En l’absence d’outil pouvant prédire les effets de telles mutations lorsqu’elles sont identifiées chez un patient en clinique, il est impossible de savoir si la mutation contribue - ou non - aux difficultés de l’enfant.
Évaluer l’effet de la perte ou du gain de matériel génétique
Pour développer cet outil, l’équipe de recherche a travaillé sur sept cohortes regroupant plus de 24 000 personnes. Dans un premier temps, ils ont identifié chez ces personnes les CNVs présents dans leur génome.
L’équipe a ensuite exploré les caractéristiques intrinsèques à chaque CNV, comme le score d’haploinsuffisance, c’est-à-dire l’intolérance pour l’organisme de perdre une copie du gène et d’entraîner une altération de sa fonction biologique.
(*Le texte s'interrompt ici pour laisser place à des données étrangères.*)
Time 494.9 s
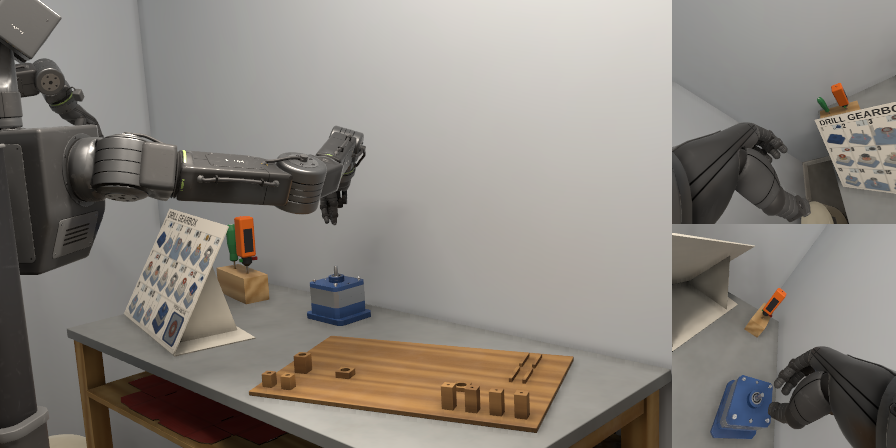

Puis, elle a classifié les résultats selon leur «pouvoir de prédiction» et ainsi défini les informations génétiques caractérisant le mieux l’impact des délétions et des duplications sur les traits cognitifs.
Pour s’assurer de la pertinence des résultats, les chercheurs ont validé le modèle en montrant qu’il pouvait prédire avec une précision de 78 % l’effet quantitatif de 47 délétions et duplication dont l’impact sur le quotient intellectuel (QI) est bien connu.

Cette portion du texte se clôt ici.